Parlamentskorrespondenz Nr. 153 vom 31.03.2000

ÜBERLASTUNG: VERWALTUNGSGERICHTSHOF FÜRCHTET UM FUNKTIONSFÄHIGKEIT

Wien (PK) - Bereits seit einigen Jahren macht der Verwaltungsgerichtshof darauf aufmerksam, dass er notorisch überlastet ist. Zuletzt wurden die Hilferufe an Regierung und Parlament immer drastischer. Nun will die Bundesregierung rasch reagieren. Sie beabsichtigt, die Einrichtung von Landesverwaltungsgerichten voranzutreiben; diese sollen den VwGH nachhaltig entlasten. Das kündigt Bundeskanzler Schüssel in einem vor kurzem dem Nationalrat vorgelegten Bericht an, der die Abgeordneten über die Tätigkeit des Verwaltungsgerichtshofes und des Verfassungsgerichtshofes in den Jahren 1997 und 1998 informiert (III-32 d.B.).

Den Plänen der Regierung zufolge sollen die Landesverwaltungsgerichte als Verwaltungsgerichte erster Instanz fungieren und an die Stelle der unabhängigen Verwaltungssenate treten. Für bestimmte Sondermaterien könnte jedoch ein Verwaltungsgericht des Bundes Zuständigkeiten übernehmen ("9 plus 1 Modell"). Was die Entscheidungsbefugnisse betrifft, sollen die Verwaltungsgerichte im Rahmen der Bescheidprüfung nur in Verfahren wegen Verwaltungsübertretungen in der Sache selbst entscheiden dürfen, in allen übrigen Fällen sollen sie lediglich zur Aufhebung des Bescheides ermächtigt sein. Die Entscheidungen sollen von Einzelrichtern getroffen werden.

Den Verwaltungsgerichtshof will die Regierung prinzipiell auf die Rolle eines Revisionsgerichts beschränken.
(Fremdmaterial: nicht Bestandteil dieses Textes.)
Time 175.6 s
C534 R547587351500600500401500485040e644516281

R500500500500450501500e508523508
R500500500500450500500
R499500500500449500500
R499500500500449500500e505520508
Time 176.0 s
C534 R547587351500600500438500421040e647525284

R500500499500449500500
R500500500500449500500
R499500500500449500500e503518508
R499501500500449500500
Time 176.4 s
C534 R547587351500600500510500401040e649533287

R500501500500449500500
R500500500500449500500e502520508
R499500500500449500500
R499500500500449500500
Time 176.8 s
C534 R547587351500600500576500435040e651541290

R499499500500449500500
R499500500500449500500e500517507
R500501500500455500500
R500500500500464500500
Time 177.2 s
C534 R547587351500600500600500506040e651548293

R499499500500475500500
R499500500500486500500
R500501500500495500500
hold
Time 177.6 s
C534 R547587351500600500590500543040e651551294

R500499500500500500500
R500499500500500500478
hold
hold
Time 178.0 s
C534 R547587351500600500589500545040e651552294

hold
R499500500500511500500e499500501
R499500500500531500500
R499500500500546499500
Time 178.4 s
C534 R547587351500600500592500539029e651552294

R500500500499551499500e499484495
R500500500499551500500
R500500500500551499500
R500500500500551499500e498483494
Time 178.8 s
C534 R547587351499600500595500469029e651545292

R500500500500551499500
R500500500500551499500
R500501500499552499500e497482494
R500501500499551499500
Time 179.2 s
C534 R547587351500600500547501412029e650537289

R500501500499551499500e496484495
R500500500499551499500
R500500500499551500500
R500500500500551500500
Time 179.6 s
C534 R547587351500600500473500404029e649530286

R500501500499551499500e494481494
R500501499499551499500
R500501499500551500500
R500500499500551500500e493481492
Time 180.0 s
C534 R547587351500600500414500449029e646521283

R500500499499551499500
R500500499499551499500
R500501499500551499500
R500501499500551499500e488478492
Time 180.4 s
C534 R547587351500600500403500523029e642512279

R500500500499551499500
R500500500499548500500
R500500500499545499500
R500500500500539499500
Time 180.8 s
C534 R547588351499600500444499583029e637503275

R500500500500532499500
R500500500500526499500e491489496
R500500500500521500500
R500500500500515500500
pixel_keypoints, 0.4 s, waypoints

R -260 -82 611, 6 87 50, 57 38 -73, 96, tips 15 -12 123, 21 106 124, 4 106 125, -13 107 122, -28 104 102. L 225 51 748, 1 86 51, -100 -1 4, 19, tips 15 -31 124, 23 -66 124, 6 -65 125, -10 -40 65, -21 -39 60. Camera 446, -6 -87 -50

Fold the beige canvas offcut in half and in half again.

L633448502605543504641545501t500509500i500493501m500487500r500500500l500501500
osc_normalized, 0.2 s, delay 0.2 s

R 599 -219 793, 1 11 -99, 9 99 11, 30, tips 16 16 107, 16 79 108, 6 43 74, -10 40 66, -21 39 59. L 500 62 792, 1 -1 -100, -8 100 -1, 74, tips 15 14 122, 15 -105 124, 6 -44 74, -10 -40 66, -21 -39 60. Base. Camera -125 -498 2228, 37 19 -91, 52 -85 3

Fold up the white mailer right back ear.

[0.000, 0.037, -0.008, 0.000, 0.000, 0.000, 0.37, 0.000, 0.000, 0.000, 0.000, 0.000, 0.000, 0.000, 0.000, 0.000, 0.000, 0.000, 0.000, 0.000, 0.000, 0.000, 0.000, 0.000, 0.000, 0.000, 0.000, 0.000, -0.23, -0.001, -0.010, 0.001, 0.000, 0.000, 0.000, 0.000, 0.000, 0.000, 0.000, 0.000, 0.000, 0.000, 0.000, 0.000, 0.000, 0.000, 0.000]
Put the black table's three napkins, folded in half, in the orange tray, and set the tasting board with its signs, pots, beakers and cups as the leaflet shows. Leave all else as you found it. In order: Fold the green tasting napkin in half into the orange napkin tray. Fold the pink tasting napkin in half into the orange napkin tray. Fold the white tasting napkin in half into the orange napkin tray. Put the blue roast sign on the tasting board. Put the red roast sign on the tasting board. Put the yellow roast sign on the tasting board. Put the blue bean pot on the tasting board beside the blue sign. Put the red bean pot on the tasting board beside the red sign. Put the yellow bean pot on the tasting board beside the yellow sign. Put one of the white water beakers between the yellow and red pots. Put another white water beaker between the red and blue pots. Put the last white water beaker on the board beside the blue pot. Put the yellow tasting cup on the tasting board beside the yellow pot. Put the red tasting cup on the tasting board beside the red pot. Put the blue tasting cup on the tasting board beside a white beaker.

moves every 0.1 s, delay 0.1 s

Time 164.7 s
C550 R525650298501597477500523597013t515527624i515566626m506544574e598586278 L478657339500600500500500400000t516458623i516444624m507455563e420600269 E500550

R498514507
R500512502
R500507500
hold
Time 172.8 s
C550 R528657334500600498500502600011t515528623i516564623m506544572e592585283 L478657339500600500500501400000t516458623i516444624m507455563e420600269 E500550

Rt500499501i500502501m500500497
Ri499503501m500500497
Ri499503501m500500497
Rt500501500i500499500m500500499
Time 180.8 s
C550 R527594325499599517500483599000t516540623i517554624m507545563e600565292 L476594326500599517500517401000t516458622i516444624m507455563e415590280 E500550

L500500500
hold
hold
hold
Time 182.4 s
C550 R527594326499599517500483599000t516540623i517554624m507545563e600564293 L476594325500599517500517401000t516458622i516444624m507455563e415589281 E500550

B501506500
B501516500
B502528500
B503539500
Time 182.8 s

Beschwerden an den VwGH sollen dann erhoben werden können, wenn Entscheidungen der Verwaltungsgerichte erster Instanz Fragen berühren, die für die Rechtsfortentwicklung und für die Einhelligkeit der Rechtssprechung bedeutsam sind. Hinsichtlich der Kostenfrage ist geplant, den Ländern die zusätzlichen Kosten für die Einrichtung von Verwaltungsgerichten auf Landesebene durch den Bund zu erstatten.

Da es sich bei der Verwaltungsgerichtsbarkeit um eine Verfassungsmaterie handelt, ist für Gesetzesbeschlüsse im Nationalrat eine Zweidrittelmehrheit erforderlich. Auch mit den Ländern, die von entsprechenden Kompetenzänderungen direkt betroffen wären, müsste eine Einigung erzielt werden. Entsprechende Verhandlungen werden bereits seit mehreren Jahren geführt.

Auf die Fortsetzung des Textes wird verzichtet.